Predictive Analytics Module

Glowing globe with bar graphAttivio’s Predictive Analytics Module adds the power of prediction to the Active Intelligence Engine® (AIE), making information quickly actionable across every possible source. With Attivio’s Predictive Analytics, data scientists and other professionals who have moderate programming and data analysis experience can easily create predictive models, using large amounts of data and human-generated content.

Recent research from MIT also shows that traditional predictive analytics error rates are reduced by as much as 30% when combined with unstructured information that more accurately reflects sentiment along with actual behavior.¹

The three key components of the Attivio Active Intelligence Engine Predictive Analytics module are:


Attivio’s Predictive Analytics module includes a generalized component that uses a wide variety of data for training and classification. For example, it can learn how to assign users in a social network into groups based on their emails.

A number of different sub-techniques are offered, including support vector machines and logistic regression.

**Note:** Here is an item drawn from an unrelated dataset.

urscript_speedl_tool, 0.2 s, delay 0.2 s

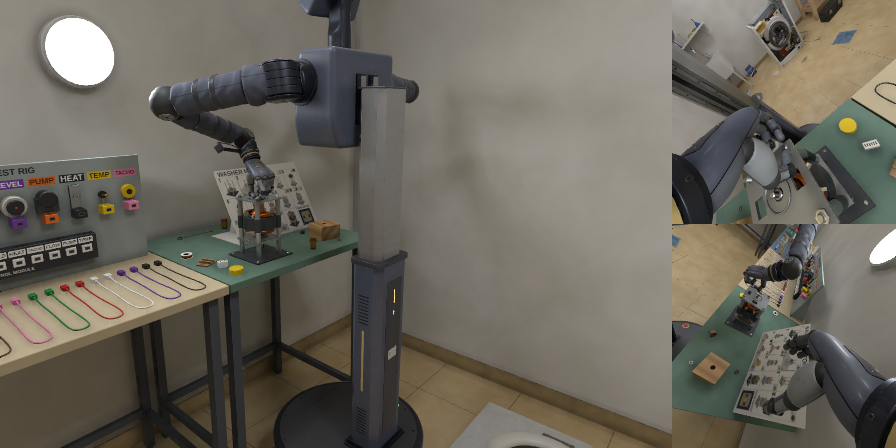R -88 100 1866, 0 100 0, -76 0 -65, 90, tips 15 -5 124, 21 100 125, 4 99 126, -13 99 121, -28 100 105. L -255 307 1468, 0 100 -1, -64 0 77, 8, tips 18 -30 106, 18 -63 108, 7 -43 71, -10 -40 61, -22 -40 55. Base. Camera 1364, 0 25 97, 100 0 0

Using the same approach described for classification, we train and predict using numbers rather than labels. An example would involve learning how many stars to assign a product rating, based on the review text. Another example would be stock market predictions based on news articles.

As with classification, there are a number of regression techniques included in the regression component including, among others, least-squares regression.

Pair Correlation

Another common predictive analytics challenge is finding the statistically significant co-occurrences between pairs of items. For example, a customer might have a stream of sales transactions, within which are pairs of items that a customer has bought at the same time. We can find the items that people tend to buy together most often, so, for example, if the retailer sees a customer has selected product A, they can recommend to the customer that they might also want product B (since many other customers who bought A also bought B).

Use Case Example: Stock Prediction

In a recent test, we collected a month’s worth of financial news (approximately 10 million articles) plus the opening and closing prices of a dozen diverse stocks. For each stock, we found all the articles that mentioned that stock and then combined all the words from all those articles into a “bucket.” This produced a data vector for a month of trading days and the percentage the stock went up or down each day. We then did a least-squares regression for each stock, to predict its movement each day to produce a model.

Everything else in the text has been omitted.